My first task must be to forestall possible disappointments regarding the scope of our inquiry. In seven lectures upon a vast topic very little can at best be accomplished. I want to tell you at the outset what are some of the limitations to which I propose to subject my undertakings.

I come before you as a philosophical inquirer addressing a general audience of thoughtful people. This definition of my office implies from the outset very notable limitations. As a philosophical inquirer I am not here to preach to you, but to appeal to your own thoughtfulness. Again, since my inquiry concerns the Sources of Religious Insight, you will understand, I hope, that I shall not undertake to present to you any extended system of religious doctrine. Upon sources of insight we are to concentrate our attention. What insight may be obtained from those sources we shall only attempt to indicate in the most general way, not at length to expound. What theologians would call a system of dogmas, I shall not undertake to define. What philosophers would regard as a comprehensive philosophy of religion I shall have no time to develop within our limits. I am to make some comments upon the ways in which religious truths can become accessible to men. What truths thus become accessible you must in large measure discover by your own appeal to the sources of which I shall try to tell you.

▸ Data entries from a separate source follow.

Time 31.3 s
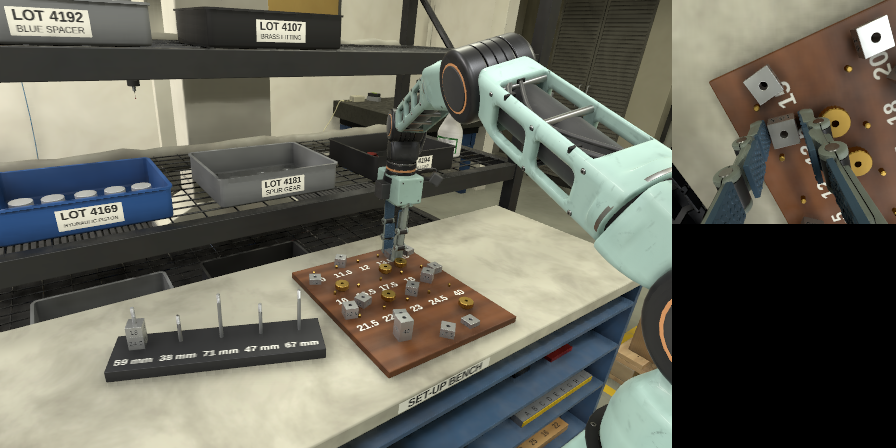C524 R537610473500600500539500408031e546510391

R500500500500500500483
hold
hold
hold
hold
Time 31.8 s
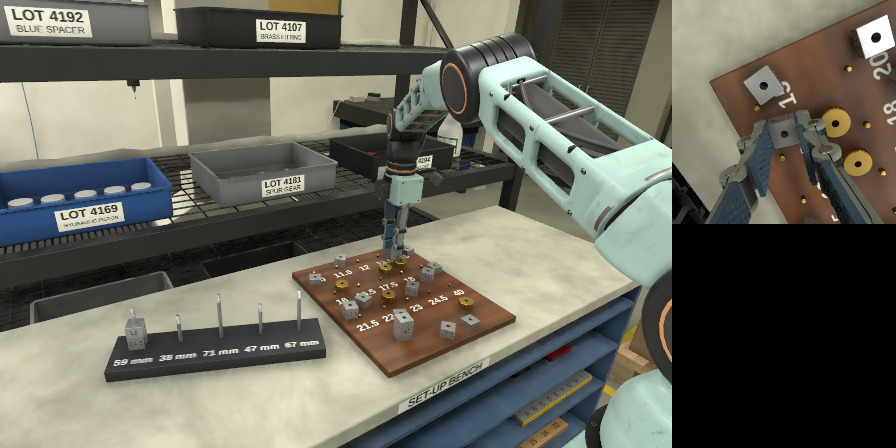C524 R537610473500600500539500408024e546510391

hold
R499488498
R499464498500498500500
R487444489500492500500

These somewhat narrow limitations may have, as I hope, their correlative advantages. Since I am to speak of sources, rather than of creeds or of philosophies, I may be able to appeal to people of decidedly various opinions without directing undue attention to the motives that divide them. I need not presuppose that my hearers are of the company of believers or of the company of doubters; and if they are believers, it matters little, for my present purpose, to what household of the faith they belong. I am not here to set people right as to matters of doctrine, but rather to point out the way that, if patiently followed, may tend to lead us all toward light and unity of doctrine. If you listen to my later lectures you may, indeed, be led to ask various questions about my own creed, which, in these lectures, I shall not attempt to answer. But I shall be content if what I say helps any of you, however little, toward finding for yourselves answers to your own religious questions.